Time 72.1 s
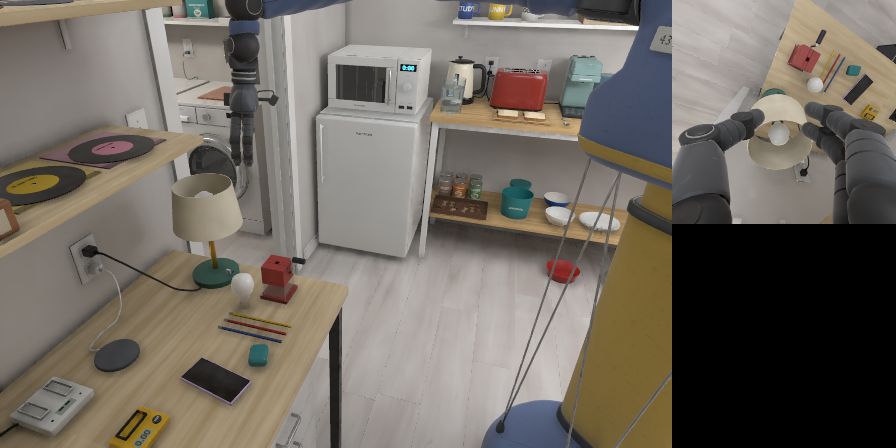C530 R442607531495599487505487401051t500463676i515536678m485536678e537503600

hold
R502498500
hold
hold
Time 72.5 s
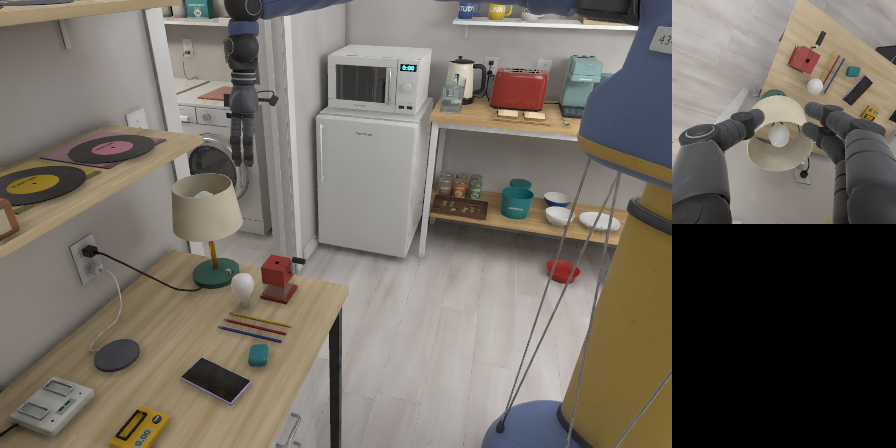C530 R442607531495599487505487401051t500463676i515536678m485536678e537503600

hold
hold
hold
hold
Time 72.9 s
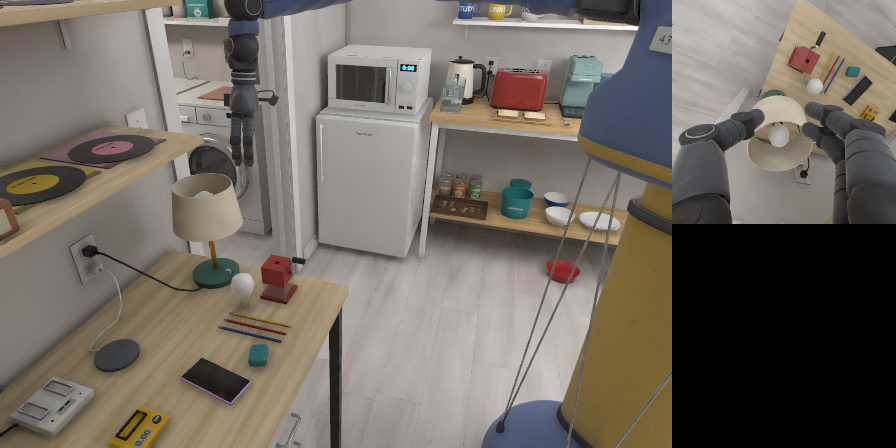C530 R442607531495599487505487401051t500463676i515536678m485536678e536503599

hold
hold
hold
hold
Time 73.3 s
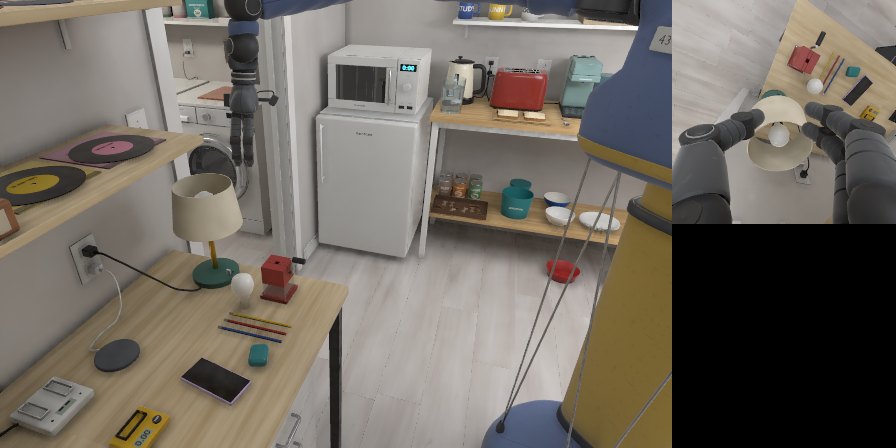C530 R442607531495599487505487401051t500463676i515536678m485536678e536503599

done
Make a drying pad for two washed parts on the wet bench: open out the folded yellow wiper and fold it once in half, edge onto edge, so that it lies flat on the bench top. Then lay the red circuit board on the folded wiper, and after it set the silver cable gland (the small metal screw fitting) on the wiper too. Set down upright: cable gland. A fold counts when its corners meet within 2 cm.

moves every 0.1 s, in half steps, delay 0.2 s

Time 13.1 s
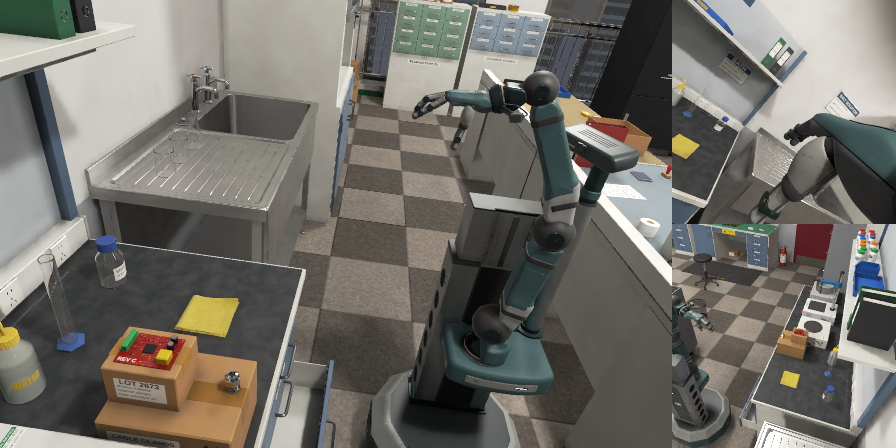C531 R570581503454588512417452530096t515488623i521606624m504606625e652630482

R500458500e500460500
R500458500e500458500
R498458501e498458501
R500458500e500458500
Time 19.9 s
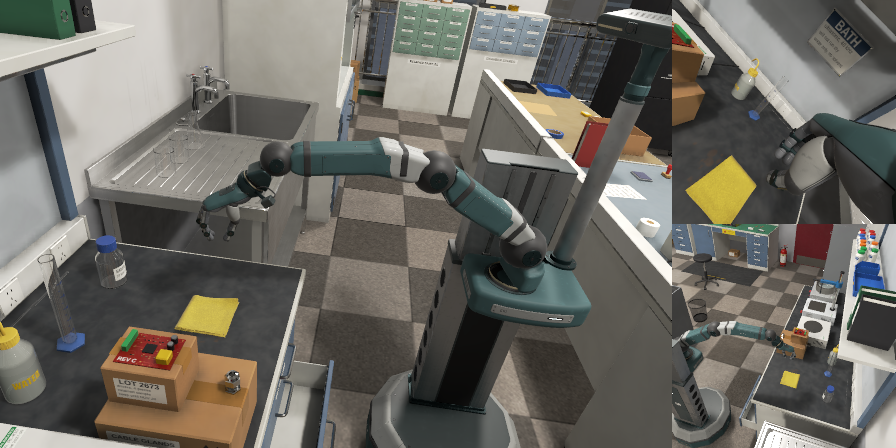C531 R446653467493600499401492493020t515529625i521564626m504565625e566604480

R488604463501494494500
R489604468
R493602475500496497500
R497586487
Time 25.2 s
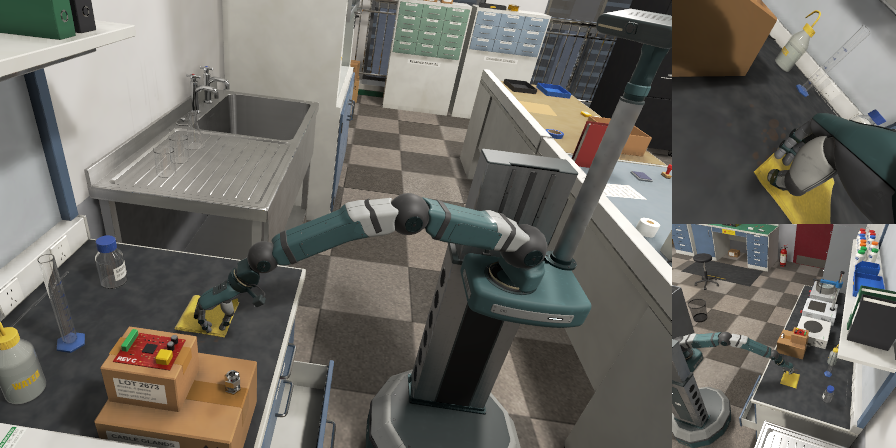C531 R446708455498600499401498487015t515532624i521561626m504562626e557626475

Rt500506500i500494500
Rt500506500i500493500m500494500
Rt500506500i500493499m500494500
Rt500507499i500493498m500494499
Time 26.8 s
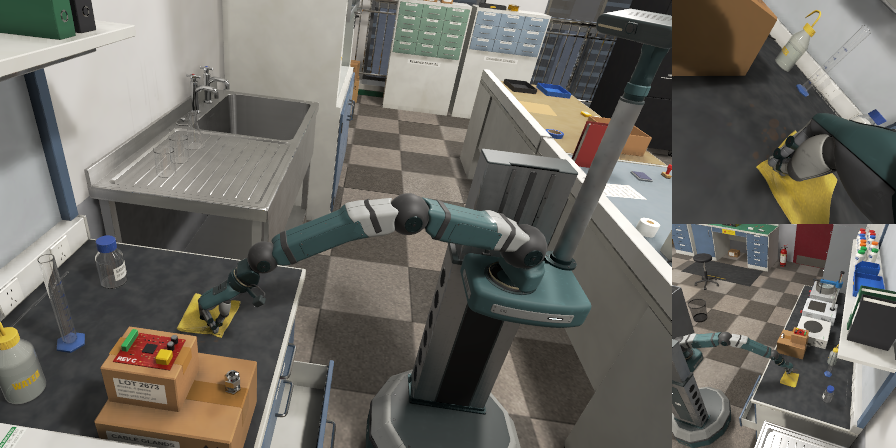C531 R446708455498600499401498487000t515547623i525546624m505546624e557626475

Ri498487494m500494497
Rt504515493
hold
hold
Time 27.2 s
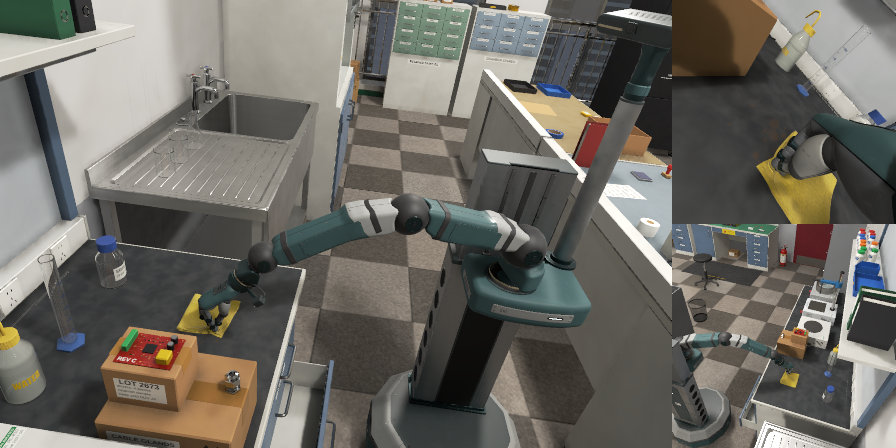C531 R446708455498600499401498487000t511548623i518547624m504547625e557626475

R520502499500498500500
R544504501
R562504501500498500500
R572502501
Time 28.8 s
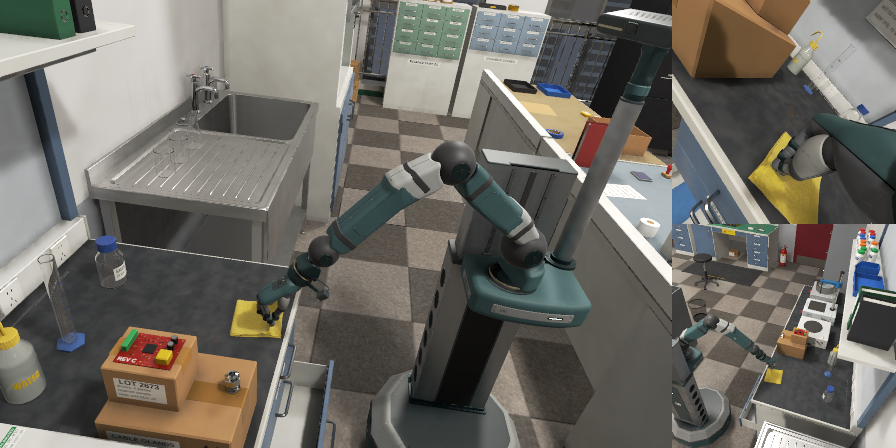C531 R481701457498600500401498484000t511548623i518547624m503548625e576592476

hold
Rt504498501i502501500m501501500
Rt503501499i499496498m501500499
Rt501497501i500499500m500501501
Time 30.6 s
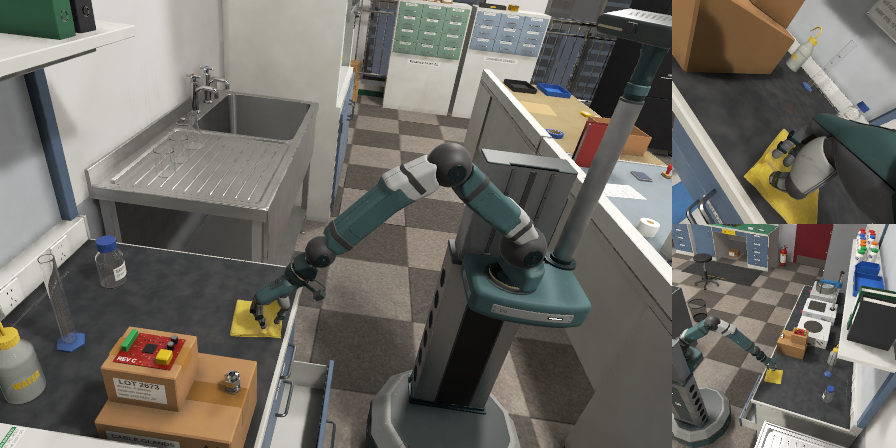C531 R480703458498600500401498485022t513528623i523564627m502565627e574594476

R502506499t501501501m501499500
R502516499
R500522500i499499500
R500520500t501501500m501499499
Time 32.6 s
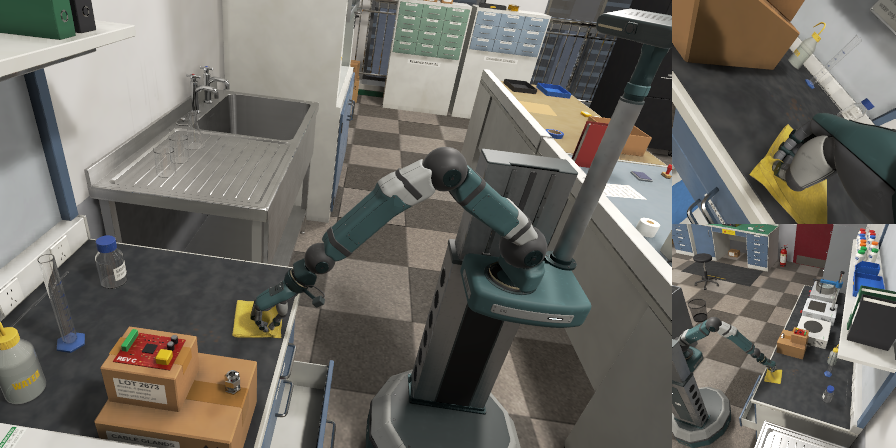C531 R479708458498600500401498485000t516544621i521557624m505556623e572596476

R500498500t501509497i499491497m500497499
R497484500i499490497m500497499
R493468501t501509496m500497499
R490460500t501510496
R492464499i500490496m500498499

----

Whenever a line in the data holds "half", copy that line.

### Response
Make a drying pad for two washed parts on the wet bench: open out the folded yellow wiper and fold it once in half, edge onto edge, so that it lies flat on the bench top. Then lay the red circuit board on the folded wiper, and after it set the silver cable gland (the small metal screw fitting) on the wiper too. Set down upright: cable gland. A fold counts when its corners meet within 2 cm.
moves every 0.1 s, in half steps, delay 0.2 s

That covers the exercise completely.